Nice est particulièrement sensible a cet hommage puisque c'est ici qu'il est né, le 13 avril 1940. Cependant, issu d'une famille bretonne émigrée à l'Île Maurice au XVIIIe siècle, il a toujours déclaré abruptement : «Je n'appartiens pas au sud de la France, même si je suis né par hasard à Nice». Mais c'est pourtant bien à Nice qu'il a passé son enfance et son adolescence et qu'il a effectué une bonne partie de ses études. Et bien qu'il réside aujourd'hui aux USA, non loin de la frontière mexicaine, il revenait régulièrement dans le quartier du port de sa ville natale où sa mère est décédée il y a peu et où il a conservé quelques attaches.
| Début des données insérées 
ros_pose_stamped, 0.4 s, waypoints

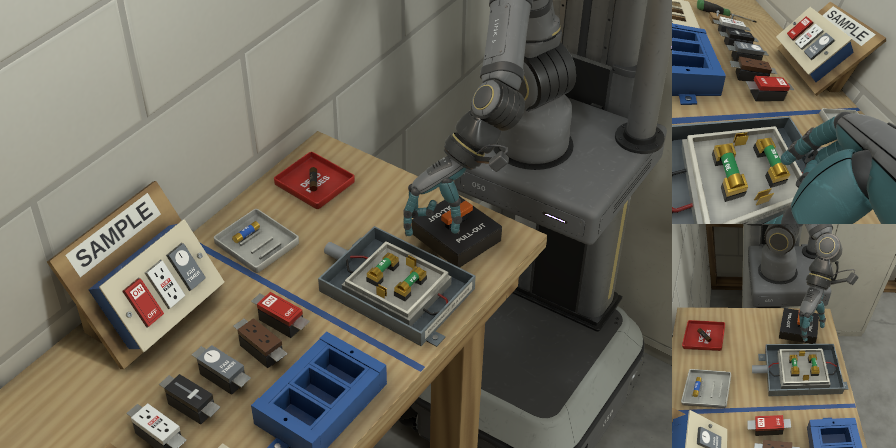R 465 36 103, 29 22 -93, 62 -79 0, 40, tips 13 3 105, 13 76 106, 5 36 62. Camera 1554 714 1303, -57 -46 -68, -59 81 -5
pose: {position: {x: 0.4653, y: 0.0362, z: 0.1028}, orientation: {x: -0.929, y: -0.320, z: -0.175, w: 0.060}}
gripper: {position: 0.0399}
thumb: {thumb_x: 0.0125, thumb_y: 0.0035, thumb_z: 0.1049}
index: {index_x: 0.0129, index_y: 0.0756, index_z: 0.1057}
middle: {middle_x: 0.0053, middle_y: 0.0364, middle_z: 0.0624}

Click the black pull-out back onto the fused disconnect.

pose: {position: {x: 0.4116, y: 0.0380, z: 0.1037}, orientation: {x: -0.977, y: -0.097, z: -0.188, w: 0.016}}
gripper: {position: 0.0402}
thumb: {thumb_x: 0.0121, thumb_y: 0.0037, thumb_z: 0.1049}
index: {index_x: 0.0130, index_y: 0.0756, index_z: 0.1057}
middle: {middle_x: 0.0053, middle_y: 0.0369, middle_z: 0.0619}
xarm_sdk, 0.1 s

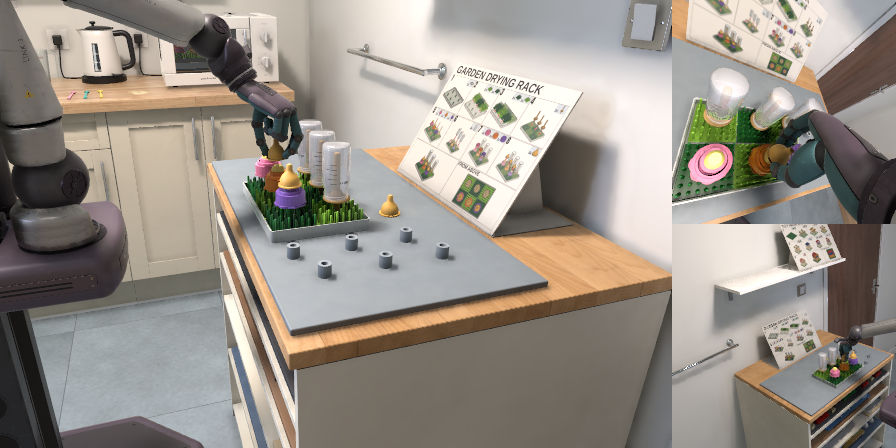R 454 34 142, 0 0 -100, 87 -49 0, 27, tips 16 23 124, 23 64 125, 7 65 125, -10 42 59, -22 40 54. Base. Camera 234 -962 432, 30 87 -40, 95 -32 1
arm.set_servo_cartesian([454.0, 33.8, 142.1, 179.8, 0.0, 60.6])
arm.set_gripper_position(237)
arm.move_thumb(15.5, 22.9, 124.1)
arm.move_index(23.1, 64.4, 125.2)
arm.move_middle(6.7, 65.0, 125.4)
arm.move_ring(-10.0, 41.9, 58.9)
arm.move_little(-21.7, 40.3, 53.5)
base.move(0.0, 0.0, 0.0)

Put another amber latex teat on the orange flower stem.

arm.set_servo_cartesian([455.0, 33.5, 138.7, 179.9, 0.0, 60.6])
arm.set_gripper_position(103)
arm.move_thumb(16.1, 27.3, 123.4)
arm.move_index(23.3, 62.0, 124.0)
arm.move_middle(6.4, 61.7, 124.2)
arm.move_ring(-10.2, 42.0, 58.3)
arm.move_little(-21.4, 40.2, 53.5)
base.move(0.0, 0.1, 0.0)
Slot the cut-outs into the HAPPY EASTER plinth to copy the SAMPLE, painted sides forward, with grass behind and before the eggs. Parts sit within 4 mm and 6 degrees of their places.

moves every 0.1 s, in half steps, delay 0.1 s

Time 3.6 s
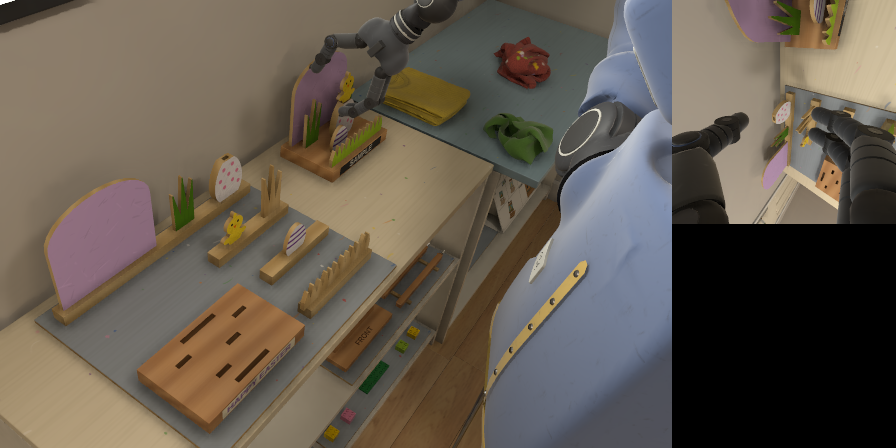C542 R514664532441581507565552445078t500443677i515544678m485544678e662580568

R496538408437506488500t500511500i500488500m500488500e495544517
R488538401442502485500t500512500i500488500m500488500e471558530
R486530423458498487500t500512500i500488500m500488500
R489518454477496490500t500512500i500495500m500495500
J.M.G. Le Clézio à mis en scène Nice dans nombre de ses livres : Nice "ville-paysage" est bien présente dans Procès-verbal, Révolutions, Terra Amata et dans un texte sur la notion « d'arrière-pays » publié par la revue GEO; la Nice de 1940 à 1963 est en traces dans Onitsha, Poisson d'or, Révolutions, Printemps, L'Africain, Ourania etc. Rappelons enfin que Procès-Verbal (éditions Gallimard) a été illustré par un autre enfant de Nice, Edmond Baudoin, un dessinateur que NiceRendezVous a eu maintes fois l'occasion de présenter.
Ainsi c'est à Nice surtout qu'il a découvert le cinéma, cette passion qui le dévorera toute sa vie et dont il rend compte dans un ouvrage récent, Ballaciner, paru en mai 2007 aux éditions Gallimard.
Plutôt que de rewriter une énième biographie de cet "écrivain cosmopolite", comme le qualifie Horace Engdahl, secrétaire permanent de l'Académie Nobel, nous préférons citer quelques extraits de Ballaciner où il évoque, avec le talent qu'on lui connaît, les salles de cinéma jadis si nombreuses dans la capitale azuréenne. Une évocation qui ne laissera pas insensible tous ceux qui ont connu Nice à la fin des années 50...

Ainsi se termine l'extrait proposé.